What Makes H. Moser & Cie’s Latest Steel Sports Watch Feel Like an Instant Classic

Allen Farmelo
·4 mins read

As I write, I have the 40 mm Moser Streamliner Centre Seconds on my wrist, and I feel sophisticated, elegant, cool and sporty all because of it. Enhancing our sense of self may ultimately be why many of us buy and wear watches, and perhaps the more versatile a watch is the more aspects of ourselves it can boost. Let’s call this emotional versatility. This new Moser comes loaded with it.

There are very few watches that integrate their disparate elements as seamlessly as this Streamliner, and this aesthetic unity lends the watch an aura of inevitability, like it’s always been there, yet the design is highly original. For these reasons, the Streamliner Centre Seconds feels like an instant classic within the highly competitive and increasingly crowded steel sports watch category. And given Moser’s impressive track record since the Meylan family took the helm in 2012, it was only a matter of time before they produced a bonafide classic. For my money, this is it.

At 40 mm, and without the chronograph functions of the first Streamliner (a unique flyback watch) which debuted earlier this year, the Streamliner Centre Seconds feels sleek. With its reptilian and liquidy bracelet, the watch wraps around the wrist like some futuristic bionic augmentation. This is among the most comfortable bracelets I’ve ever worn. Being very finely brushed with bright polishing inside the joints between links, the bracelet sparkles just enough to look luxurious, but without the bling factor you’ll find with brightly polished bracelets. It is refined and understated, but also whimsical, even playful.

On the case, that fine brushing radiates out from the center, extending the radial brushing on the dial. Rather than reflecting light like polished steel or absorbing it like more coarsely brushed steel, the case seems to transform light into a warm halo. There are slightly polished edges on the sides of the case that echo the polishing inside the bracelet links that integrate the package seamlessly. Like most Mosers, the sides of the case are as artful as any aspect of the watch, here with recessed brushed sections surrounded by a thin, polished frame.

Unlike some of the brighter Moser dials, the Matrix Green, radially brushed fumé dial of the Streamliner Centre Seconds doesn’t quite steal the show as much as it sings in harmony with the case and bracelet. The green is subtle and earthy while the fumé treatment adds incredible depth. Where other Moser dials radiate their effect outwardly, the Matrix Green dial pulls you into this effect. For this, the watch feels personal, intimate and again, understated.

In this colorway (and we hope there may be more coming), the Streamliner Centre Seconds would be equally at home under a tailored shirt cuff in a woody British study sipping single malt as it would peeking out from beneath a cashmere hoodie in a Silicon Valley board room pounding coconut water. That is to say that the watch is classic and cutting edge simultaneously, summing up Moser’s ethos quite nicely.

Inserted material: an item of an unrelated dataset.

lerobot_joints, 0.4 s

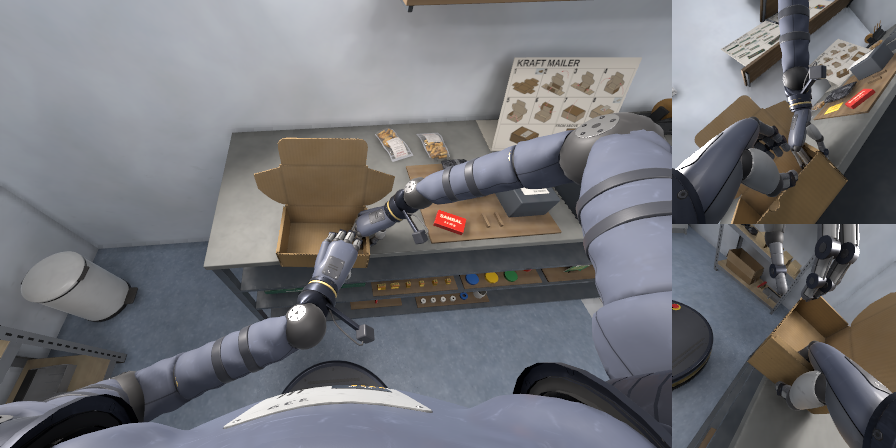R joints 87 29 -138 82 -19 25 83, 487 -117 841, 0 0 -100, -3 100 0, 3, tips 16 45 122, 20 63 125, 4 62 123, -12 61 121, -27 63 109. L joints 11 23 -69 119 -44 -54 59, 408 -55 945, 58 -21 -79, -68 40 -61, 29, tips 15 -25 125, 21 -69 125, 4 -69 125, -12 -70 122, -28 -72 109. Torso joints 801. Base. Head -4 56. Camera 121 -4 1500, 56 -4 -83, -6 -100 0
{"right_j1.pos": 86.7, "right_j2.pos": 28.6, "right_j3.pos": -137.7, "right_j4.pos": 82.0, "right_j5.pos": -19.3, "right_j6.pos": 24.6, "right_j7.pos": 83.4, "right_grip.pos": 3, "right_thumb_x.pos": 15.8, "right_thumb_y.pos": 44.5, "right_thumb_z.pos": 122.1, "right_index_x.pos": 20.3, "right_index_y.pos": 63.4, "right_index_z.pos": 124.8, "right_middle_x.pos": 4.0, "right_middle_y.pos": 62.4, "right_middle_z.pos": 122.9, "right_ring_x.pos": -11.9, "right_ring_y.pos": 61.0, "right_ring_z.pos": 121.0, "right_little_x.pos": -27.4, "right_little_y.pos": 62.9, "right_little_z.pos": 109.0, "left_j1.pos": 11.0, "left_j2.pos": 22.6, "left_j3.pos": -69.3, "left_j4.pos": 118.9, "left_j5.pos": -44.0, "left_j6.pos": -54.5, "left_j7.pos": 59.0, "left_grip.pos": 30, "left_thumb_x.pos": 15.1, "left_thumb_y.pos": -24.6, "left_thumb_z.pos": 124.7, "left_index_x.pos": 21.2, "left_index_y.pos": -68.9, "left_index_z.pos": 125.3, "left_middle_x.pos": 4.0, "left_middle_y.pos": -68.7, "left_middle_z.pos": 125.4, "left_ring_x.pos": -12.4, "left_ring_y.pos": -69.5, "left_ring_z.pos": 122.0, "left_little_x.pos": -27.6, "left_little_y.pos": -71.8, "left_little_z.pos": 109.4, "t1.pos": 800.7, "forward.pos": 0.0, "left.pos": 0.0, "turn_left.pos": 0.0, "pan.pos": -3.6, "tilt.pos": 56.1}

Mechanically, the HMC-200 self-winding movement is made entirely in-house, including a Straumann hairspring made at Moser’s affiliate company Precision Engineering AG. A solid gold winding rotor spins above the lovely and playfully shaped bridges featuring “Moser Striping,” which is perhaps best described as syncopated Geneva striping. Few rear-mounted automatic winding rotors afford such a clear view of the bridges, and it’s a treat to spend time gazing through the rear window. The power reserve is three days.

A luxury steel watch has to be waterproof, and a screw-down crown helps provide the 12 ATM/120 meter rating. Similarly, the Globolite hand inserts add sportiness and functionality, and this innovative ceramic material with LumiNova baked into it makes for a rather unique handset that will be familiar to fans of Moser.

At $21,900, this watch is going to attract those looking for a 100 percent Swiss-made steel sports watch that can hold its own with Patek Philippes’ Aquanaut and Nautilus, Audemars Piguet’s various Royal Oaks, Chopard’s Alpine Eagles and Vacheron Constantin’s popular Overseas models. However, the Moser is going to stand out from that crowd. It’s really quite an accomplishment, and it seems that the Streamliner series is poised for some excellent iterations going forward.